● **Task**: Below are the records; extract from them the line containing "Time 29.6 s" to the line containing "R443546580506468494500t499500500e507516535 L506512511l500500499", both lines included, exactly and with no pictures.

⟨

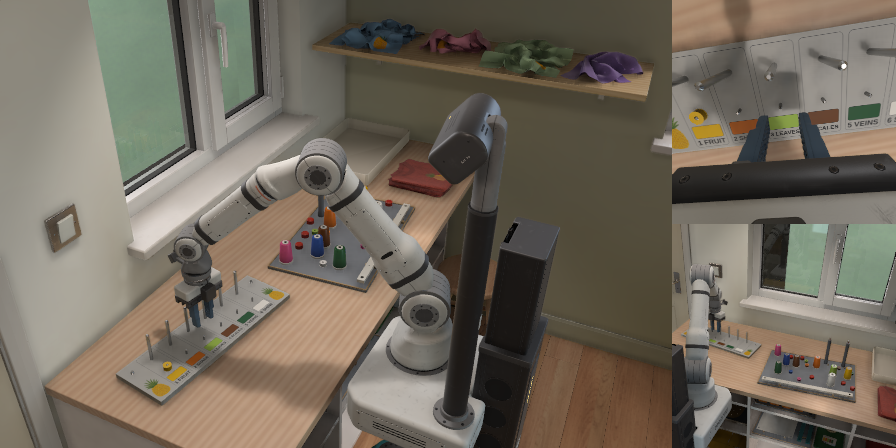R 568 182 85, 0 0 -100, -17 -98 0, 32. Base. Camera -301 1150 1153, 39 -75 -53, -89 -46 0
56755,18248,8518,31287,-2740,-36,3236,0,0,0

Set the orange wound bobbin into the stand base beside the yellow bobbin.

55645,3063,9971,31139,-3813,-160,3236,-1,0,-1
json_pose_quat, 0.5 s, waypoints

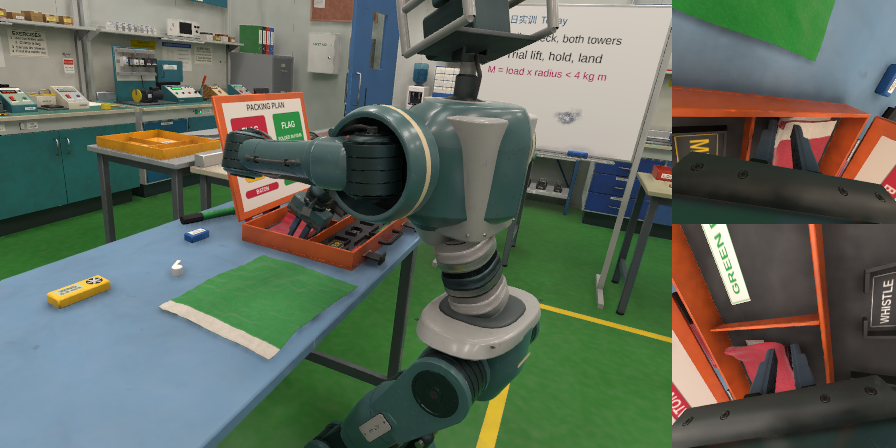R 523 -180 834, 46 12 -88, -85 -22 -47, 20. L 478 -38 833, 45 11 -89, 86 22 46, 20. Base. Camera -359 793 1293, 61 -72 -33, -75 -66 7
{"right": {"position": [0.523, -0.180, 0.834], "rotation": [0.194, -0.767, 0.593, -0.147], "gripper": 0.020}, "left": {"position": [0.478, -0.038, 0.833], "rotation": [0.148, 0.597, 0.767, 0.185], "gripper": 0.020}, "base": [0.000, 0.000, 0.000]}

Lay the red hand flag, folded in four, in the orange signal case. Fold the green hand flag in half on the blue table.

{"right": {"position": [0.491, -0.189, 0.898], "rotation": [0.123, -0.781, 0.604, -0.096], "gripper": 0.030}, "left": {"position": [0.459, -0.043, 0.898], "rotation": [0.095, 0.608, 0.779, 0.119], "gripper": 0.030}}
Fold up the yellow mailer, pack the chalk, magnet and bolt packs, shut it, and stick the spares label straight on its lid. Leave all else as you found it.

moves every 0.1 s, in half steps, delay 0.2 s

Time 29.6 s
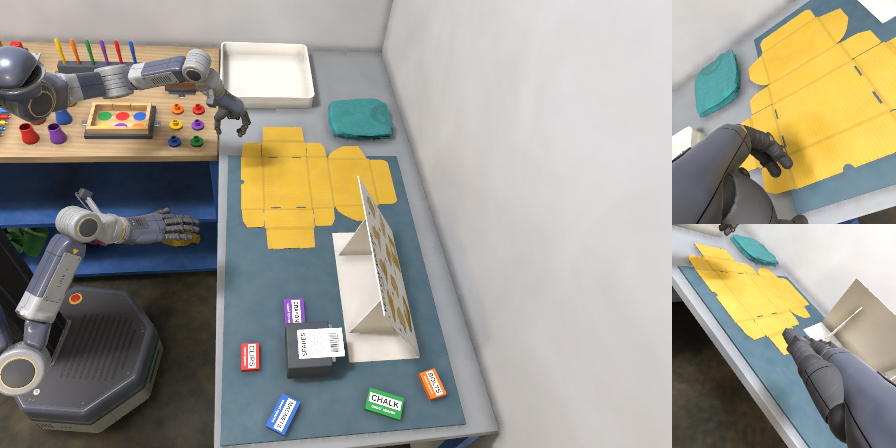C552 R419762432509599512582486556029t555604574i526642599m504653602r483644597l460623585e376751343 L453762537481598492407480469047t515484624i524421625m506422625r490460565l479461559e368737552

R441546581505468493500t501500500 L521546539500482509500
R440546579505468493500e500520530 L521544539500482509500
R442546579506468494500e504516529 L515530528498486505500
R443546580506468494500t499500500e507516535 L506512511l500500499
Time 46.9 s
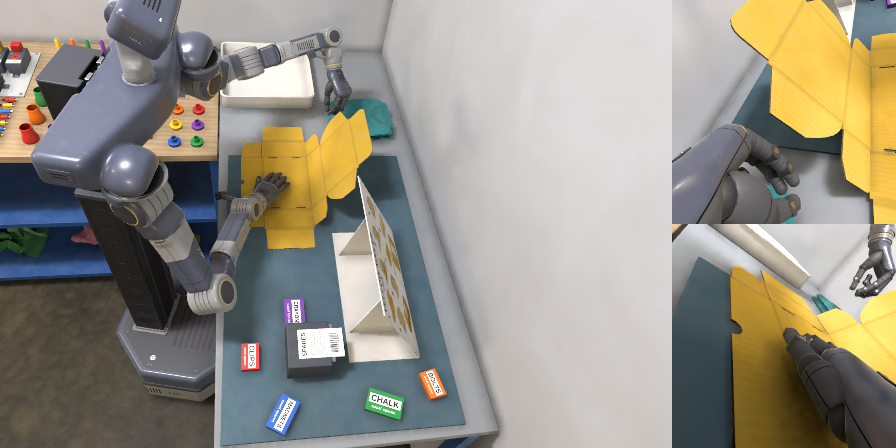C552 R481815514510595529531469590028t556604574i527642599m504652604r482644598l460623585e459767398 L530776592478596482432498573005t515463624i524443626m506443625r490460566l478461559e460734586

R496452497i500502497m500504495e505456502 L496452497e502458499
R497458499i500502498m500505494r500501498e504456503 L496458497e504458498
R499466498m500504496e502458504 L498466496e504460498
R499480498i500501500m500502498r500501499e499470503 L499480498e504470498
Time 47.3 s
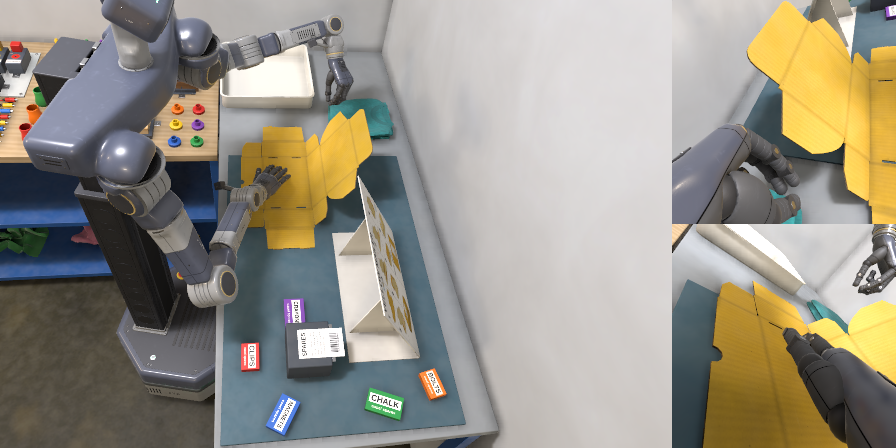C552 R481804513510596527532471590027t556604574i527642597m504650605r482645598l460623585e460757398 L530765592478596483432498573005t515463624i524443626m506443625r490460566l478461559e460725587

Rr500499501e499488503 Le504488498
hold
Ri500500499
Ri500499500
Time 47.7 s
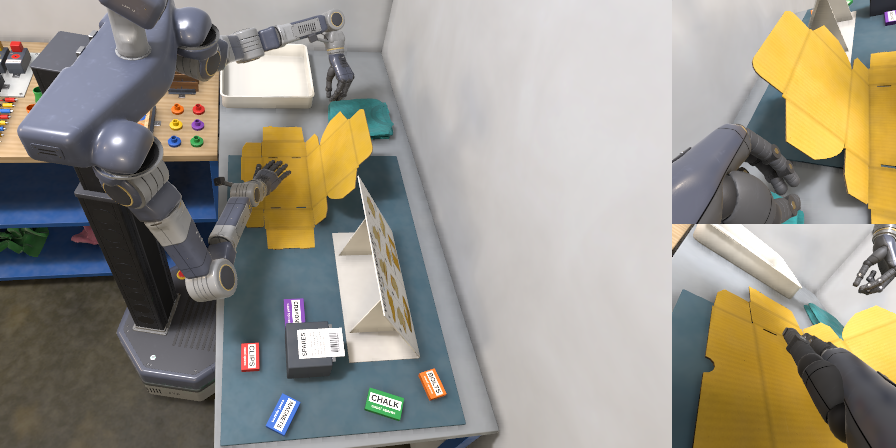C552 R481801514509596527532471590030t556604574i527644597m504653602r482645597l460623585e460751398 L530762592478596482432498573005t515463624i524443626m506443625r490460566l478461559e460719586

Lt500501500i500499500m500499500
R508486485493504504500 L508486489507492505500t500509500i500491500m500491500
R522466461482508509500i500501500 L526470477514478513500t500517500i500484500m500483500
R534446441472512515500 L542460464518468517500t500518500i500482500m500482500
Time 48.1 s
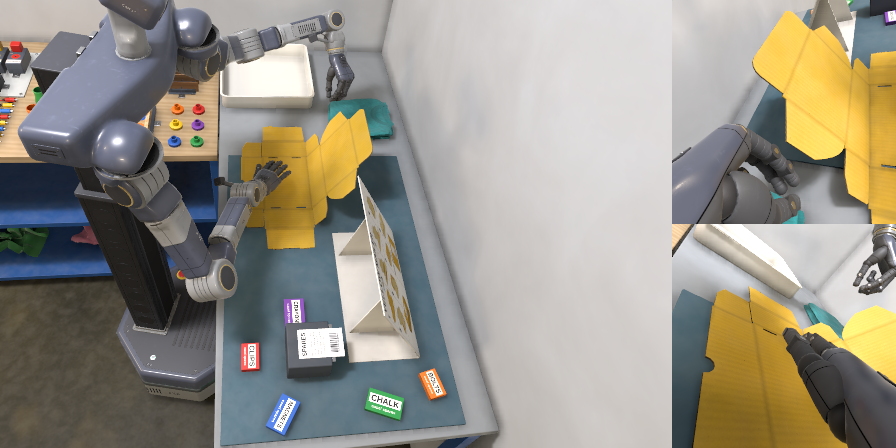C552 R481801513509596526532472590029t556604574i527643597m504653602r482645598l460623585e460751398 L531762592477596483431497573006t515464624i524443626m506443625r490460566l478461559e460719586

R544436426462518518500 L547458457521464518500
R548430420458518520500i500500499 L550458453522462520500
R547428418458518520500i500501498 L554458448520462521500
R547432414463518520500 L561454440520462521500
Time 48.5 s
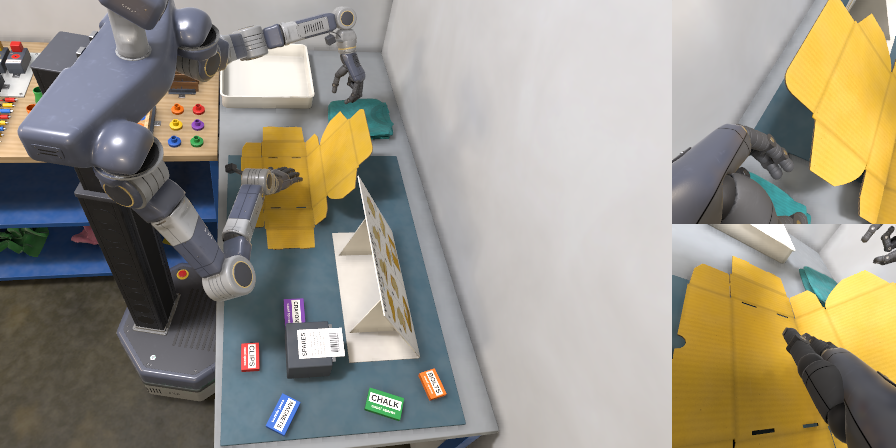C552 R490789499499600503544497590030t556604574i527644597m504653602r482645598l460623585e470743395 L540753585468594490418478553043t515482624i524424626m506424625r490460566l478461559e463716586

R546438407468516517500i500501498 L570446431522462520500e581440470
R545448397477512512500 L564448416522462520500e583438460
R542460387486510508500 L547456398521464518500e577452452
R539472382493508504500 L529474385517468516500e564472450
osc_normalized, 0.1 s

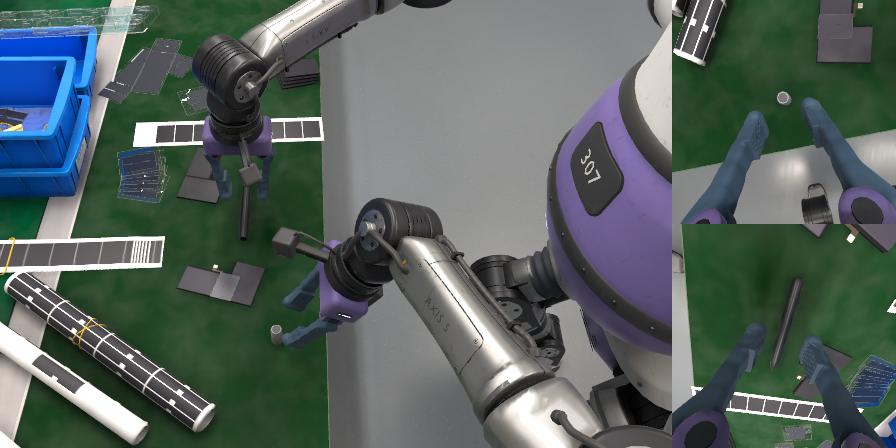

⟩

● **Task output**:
Time 29.6 s
C552 R419762432509599512582486556029t555604574i526642599m504653602r483644597l460623585e376751343 L453762537481598492407480469047t515484624i524421625m506422625r490460565l479461559e368737552

R441546581505468493500t501500500 L521546539500482509500
R440546579505468493500e500520530 L521544539500482509500
R442546579506468494500e504516529 L515530528498486505500
R443546580506468494500t499500500e507516535 L506512511l500500499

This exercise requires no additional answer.